What is BERT?
Bert stands for Bidirectional Encoder Representations from Transformers. It’s google new techniques for NLP pre-training language representation. Which means now machine learning communities can use Bert models that have been training already on a large number of words,(some researchers say the Bert model train on the English Wikipedia 2,500 million words) for NLP models to do a wide variety of tasks such as Question Answering tasks, Named Entity Recognition (NER), and Classification like sentiment analysis.
In Bert paper, they present two types of Bert models one is the Best Base and the other is Bert Large. Both of these models have a large number of encoder layers 12 for the base and 24 for the large. If you understand the concept of transformers. You will see that Bert also trained on the Encoder stacks in the transformers to use the same attention mechanism. But why is it called bidirectional?

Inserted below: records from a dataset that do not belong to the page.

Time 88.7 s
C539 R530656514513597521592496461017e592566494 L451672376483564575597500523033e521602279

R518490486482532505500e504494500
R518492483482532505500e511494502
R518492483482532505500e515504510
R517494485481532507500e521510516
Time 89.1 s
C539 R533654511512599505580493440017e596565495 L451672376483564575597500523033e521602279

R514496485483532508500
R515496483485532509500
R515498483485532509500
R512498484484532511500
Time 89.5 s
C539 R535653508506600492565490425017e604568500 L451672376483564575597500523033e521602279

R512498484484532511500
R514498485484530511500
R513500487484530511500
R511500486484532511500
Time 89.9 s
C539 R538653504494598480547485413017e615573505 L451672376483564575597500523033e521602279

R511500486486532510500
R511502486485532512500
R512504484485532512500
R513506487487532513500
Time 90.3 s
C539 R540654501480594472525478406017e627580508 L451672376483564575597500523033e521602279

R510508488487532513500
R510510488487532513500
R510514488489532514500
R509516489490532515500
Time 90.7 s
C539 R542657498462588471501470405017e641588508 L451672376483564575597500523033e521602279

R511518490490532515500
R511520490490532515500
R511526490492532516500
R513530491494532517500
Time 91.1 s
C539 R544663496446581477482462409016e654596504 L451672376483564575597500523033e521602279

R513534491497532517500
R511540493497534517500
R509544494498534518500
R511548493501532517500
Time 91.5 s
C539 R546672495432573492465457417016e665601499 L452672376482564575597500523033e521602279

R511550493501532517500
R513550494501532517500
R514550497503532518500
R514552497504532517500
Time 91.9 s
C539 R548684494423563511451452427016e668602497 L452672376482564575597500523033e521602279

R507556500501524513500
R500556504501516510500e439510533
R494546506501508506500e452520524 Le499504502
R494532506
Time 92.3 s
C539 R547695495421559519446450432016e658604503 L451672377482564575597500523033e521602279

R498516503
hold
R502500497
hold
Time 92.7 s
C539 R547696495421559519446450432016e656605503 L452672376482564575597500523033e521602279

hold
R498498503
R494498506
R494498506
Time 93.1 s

What is bidirectional mean?
Because the transformers encoder reads the entire sequence of the words at once which is the opposite of the directional models that read the input sequentially for the left to the right or from the right to the left. The bidirectional method will help the model to learn and understand the meaning and the intention of the word based on its surrounding. Since we will use it for toxic classification, we will explain only the Bert steps for classification tasks only.
What is the input of Bert?
The input of Bert is a special input start with [CLS] token stand for classification. As in the Transformers, Bert will take a sequence of words (vector) as an input that keeps feed up from the first encoder layer up to the last layer in the stack. Each layer in the stack will apply the self-attention method to the sequence after that it will pass to the feed-forward network to deliver the next encoder layer.
What is the output of Bert?
The output of Bert model contains the vector of size (hidden size) and the first position in the output is the [CLS] token. Now, this output can be used as an input to our classifier neural network for classification of the toxicity of the words. In the Bert paper, they achieve a great result by using only a single layer neural network as the classifier.